Outillage de réparation

II est évident qu’il fallait adapter les enseignements reçus à notre matériel et à la disposition des locaux.

Tous les organes des locomotives ont donc été examinés afin de déterminer quels devaient être :

  • Les appareillages et les outillages spéciaux à commander chez les constructeurs ou dans les firmes privées ;
  • Les appareillages et les outillages à étudier par le bureau d’étude et à réaliser par l’A.C. ;
  • Les machines spéciales indispensables dès le début de la réparation : machines pour l’essai des injecteurs et des pompes d’injection, machines pour la rectification des soupapes et des sièges de soupape, banc d’essai des régulateurs de moteur...) ;
  • Les outillages spéciaux de contrôle des pièces mécaniques ;
  • Les instruments de mesure électrique et les bancs d’essai des appareillages.

Procédés de réparation

Pour fixer les procédés de réparation, il a été nécessaire :

  • D’étudier les méthodes de démontage et de fabriquer les appareillages nécessaires à cette opération ;
  • De déterminer les procédés de nettoyage ;
  • D’adopter les méthodes de détection des avaries par fissure ou déformation aux diverses pièces ;
  • De mettre au point le contrôle des pièces et les limites de rebut des organes ;
  • De déterminer éventuellement les procédés de réparation de pièces à limite d’usure ou présentant des avaries ;
  • De codifier les procédés et de les faire entrer dans l’organisation générale.

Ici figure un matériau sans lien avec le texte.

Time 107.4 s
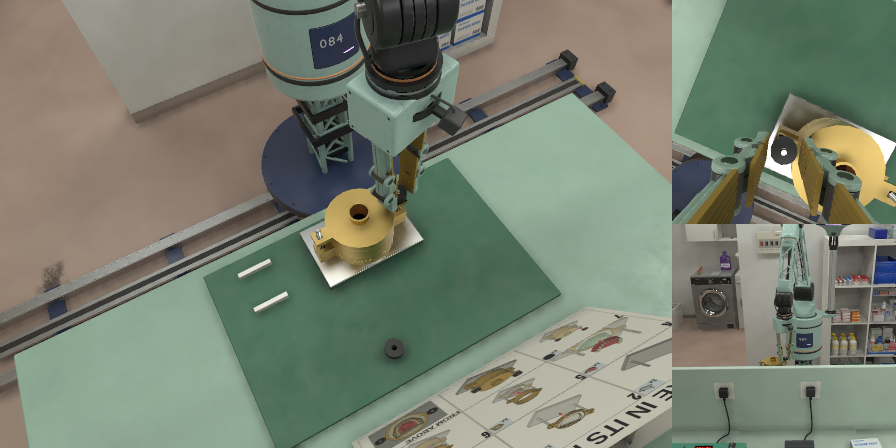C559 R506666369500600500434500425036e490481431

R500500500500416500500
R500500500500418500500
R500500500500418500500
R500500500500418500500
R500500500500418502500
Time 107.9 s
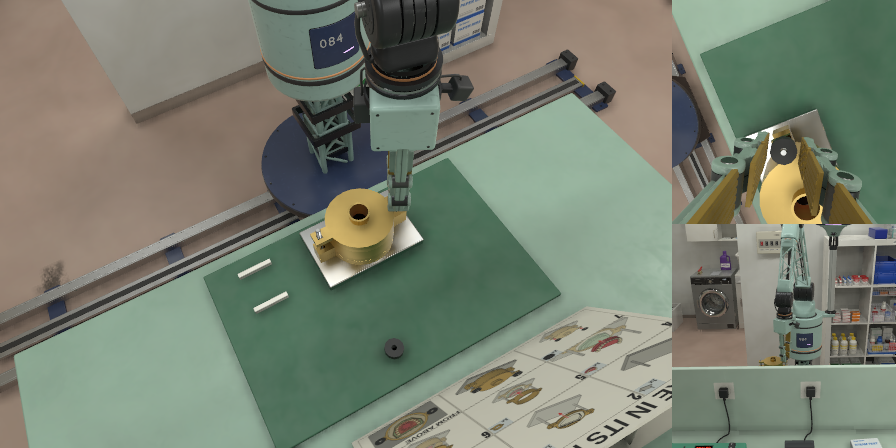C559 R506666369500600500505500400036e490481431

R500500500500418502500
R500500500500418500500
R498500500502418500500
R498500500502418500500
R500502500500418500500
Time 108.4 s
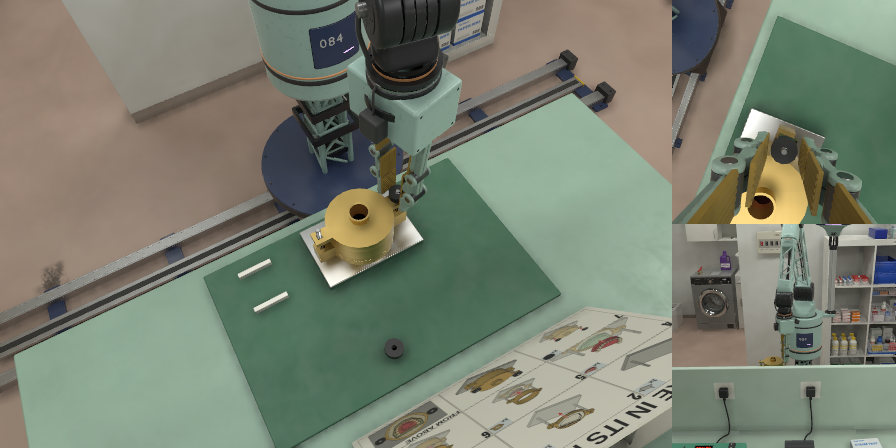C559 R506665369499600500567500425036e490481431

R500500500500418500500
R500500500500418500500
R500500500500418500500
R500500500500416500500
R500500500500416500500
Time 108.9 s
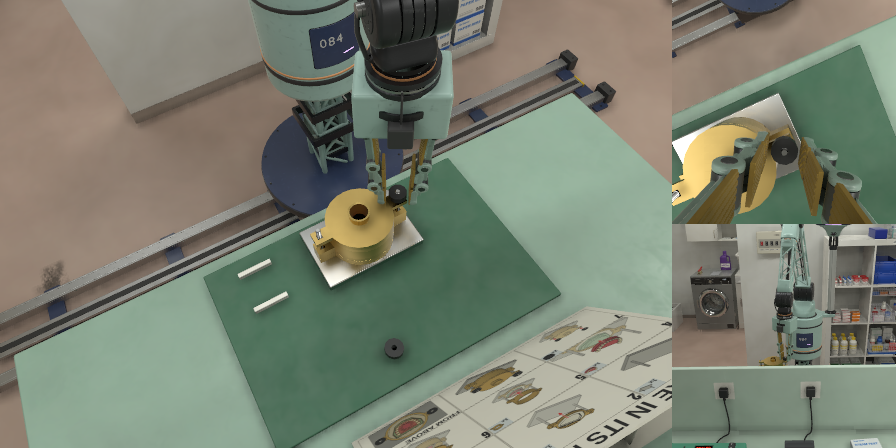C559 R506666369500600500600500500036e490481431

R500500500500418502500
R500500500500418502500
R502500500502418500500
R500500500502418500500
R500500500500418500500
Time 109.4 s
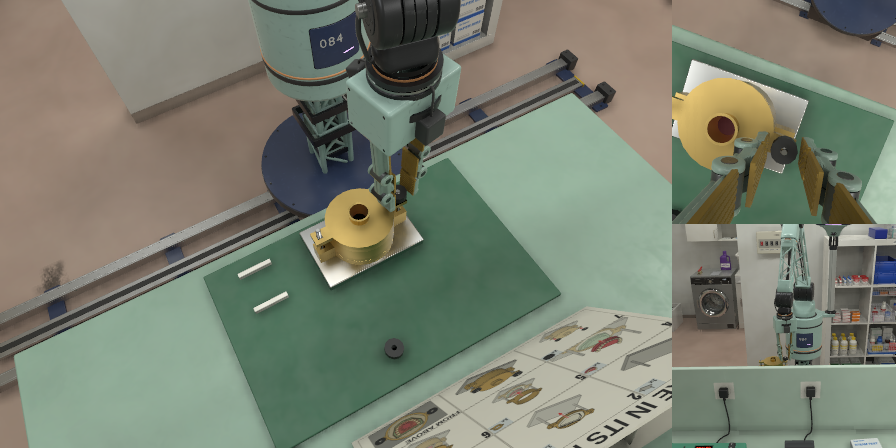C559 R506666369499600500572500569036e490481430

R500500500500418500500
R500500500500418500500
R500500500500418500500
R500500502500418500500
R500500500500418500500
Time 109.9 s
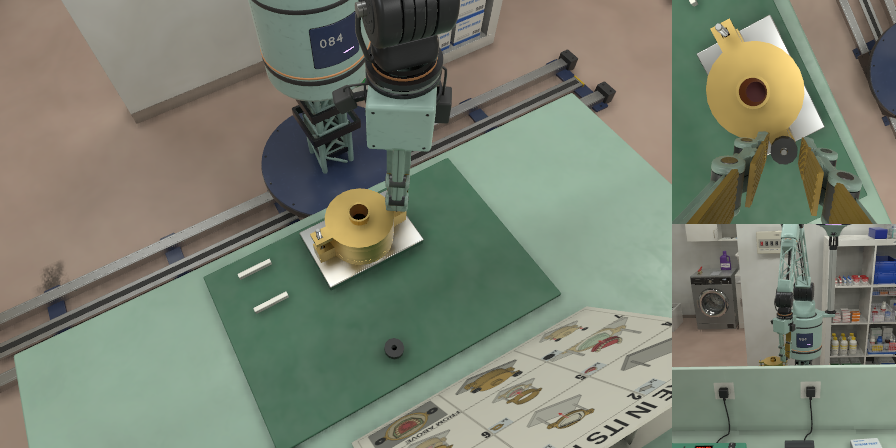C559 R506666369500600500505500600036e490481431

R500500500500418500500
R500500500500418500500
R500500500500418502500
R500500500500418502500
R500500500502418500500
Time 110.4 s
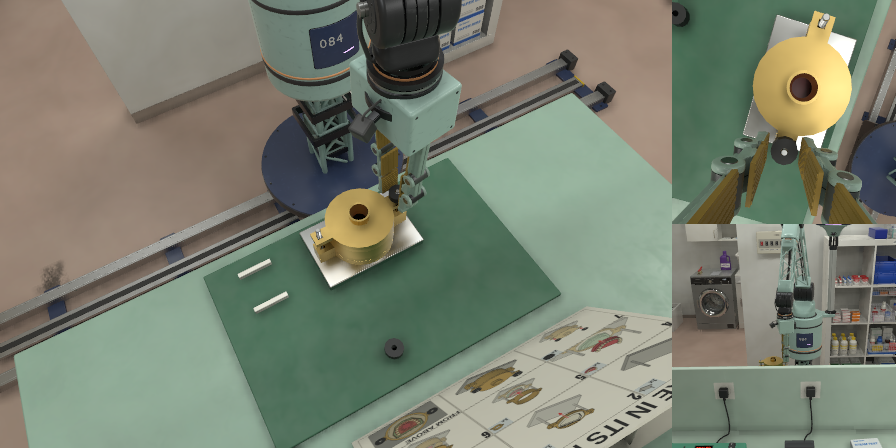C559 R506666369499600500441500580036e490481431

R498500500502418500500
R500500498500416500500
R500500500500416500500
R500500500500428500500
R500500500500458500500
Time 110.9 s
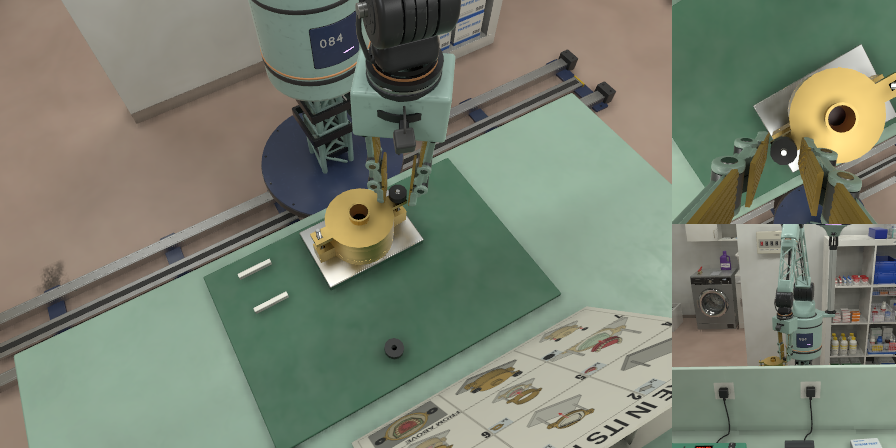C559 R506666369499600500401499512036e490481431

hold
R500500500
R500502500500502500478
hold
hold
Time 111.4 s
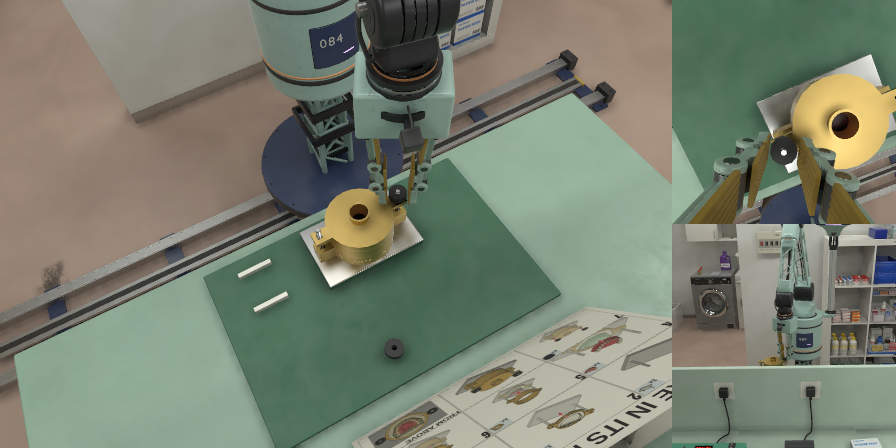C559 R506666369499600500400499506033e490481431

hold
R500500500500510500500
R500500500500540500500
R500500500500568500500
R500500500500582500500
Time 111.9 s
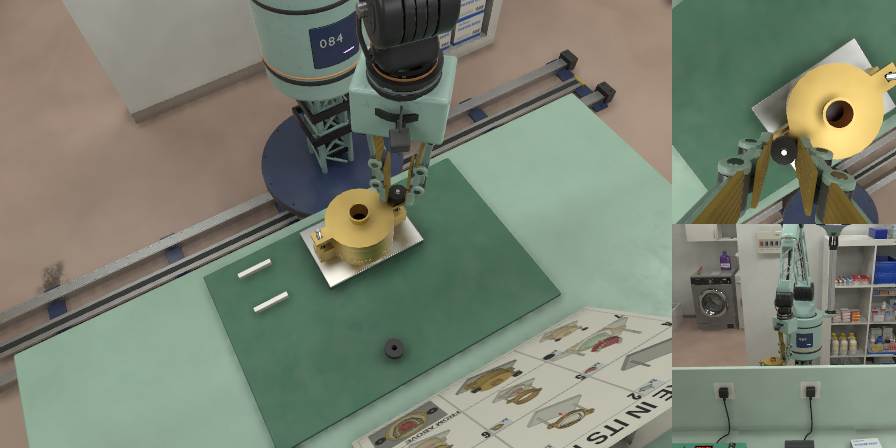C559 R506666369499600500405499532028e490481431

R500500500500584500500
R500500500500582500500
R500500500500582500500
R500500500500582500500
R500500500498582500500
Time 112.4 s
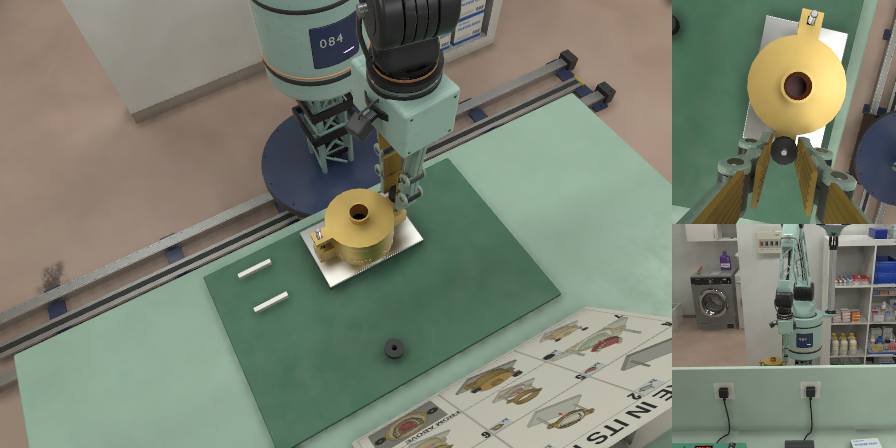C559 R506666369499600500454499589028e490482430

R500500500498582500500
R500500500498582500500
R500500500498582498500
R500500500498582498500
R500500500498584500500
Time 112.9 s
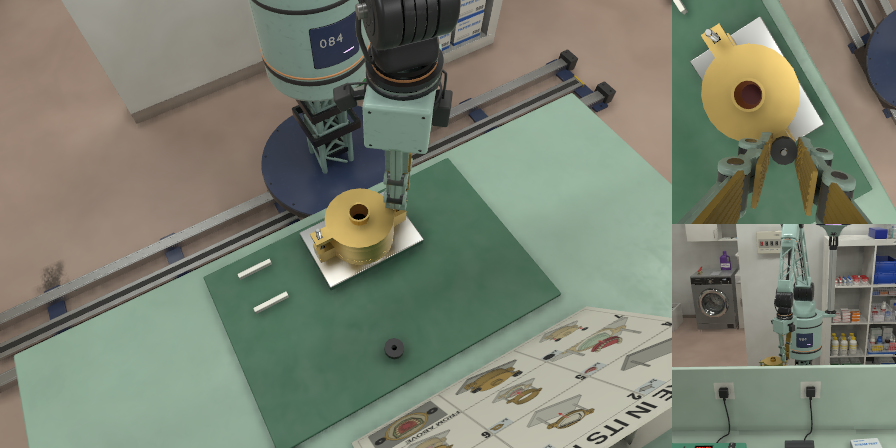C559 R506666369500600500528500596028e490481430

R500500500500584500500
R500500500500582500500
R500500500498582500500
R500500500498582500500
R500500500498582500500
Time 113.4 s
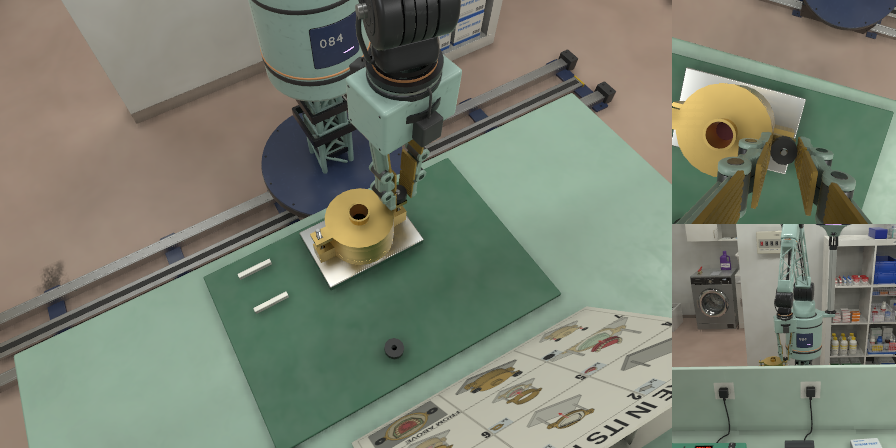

Approvisionnement en pièces de rechange

Pour déterminer quelles devaient être les pièces de rechange à approvisionner, il a fallu un travail considérable et extrêmement ardu :

  • Etablir la nomenclature complète de toutes les pièces entrant dans la locomotive, chacune de ces pièces étant décomposée en tous ses éléments ; ce travail a été fait, en majeure partie, d’après la documentation fournie par les constructeurs ;
  • Examiner en détail chacun des appareillages, se rendre compte de son fonctionnement, déterminer les pièces soumises à usure ou bris, supputer la durée de fonctionnement et déterminer ainsi le nombre de pièces estimées nécessaires à l’entretien du matériel et à la remise en état en atelier ;
  • Opérer un triage parmi ce dernier ensemble de pièces :
    • Les pièces spéciales ne pouvant être fournies que par le constructeur (bielles, pistons, chemises de cylindre...) ;
    • Les pièces pouvant être trouvées sur le marché et pour lesquelles un appel à la concurrence pouvait être lancé : dans ce cas, il était nécessaire d’établir les plans des pièces, les spécifications précises des matières, les tolérances de fabrication, éventuellement les spécifications de réception ;
    • Les pièces pouvant être fabriquées par l’A.C. : en plus des sujétions reprises ci-avant, il était nécessaire d’étudier les gammes de fabrication ;
  • Equiper le magasin pour le stockage des pièces multiples ;
  • Etablir les fiches de stock et les modalités du réapprovisionnement.

 Initiation des agents

Il est évident que la conversion de l’A.C. entraînait la transformation des activités d’une partie des agents. Ces agents n’avaient aucune connaissance du matériel nouveau, et les travaux à effectuer étaient généralement très différents des travaux effectués aux locomotives à vapeur. De plus, la majorité des travaux nouveaux demandaient une grande habileté, une qualification professionnelle poussée, beaucoup de soin, de propreté et d’ordre.

Pour s’adapter et répondre aux services qu’on lui demandait, le personnel a suivi des cours décrivant le matériel et donnant l’explication du fonctionnement des organes, particulièrement pour le moteur diesel et ses accessoires.

Quant au personnel de maîtrise, en examinant attentivement le travail en atelier, il a supprimé les mauvaises méthodes et inculqué aux agents les soucis de propreté et de soin indispensables dans les travaux délicats.

 Conclusions

La conversion de l’A.C. peut être considérée comme un succès. Nous le devons :

  • A la qualité de nos locomotives diesel ;
  • A l’effort persévérant de l’ensemble du personnel à tous les échelons ;
  • A l’action constante du personnel de maîtrise et des chefs d’équipe ;
  • A la bonne volonté et à l’entier dévouement de tous les agents.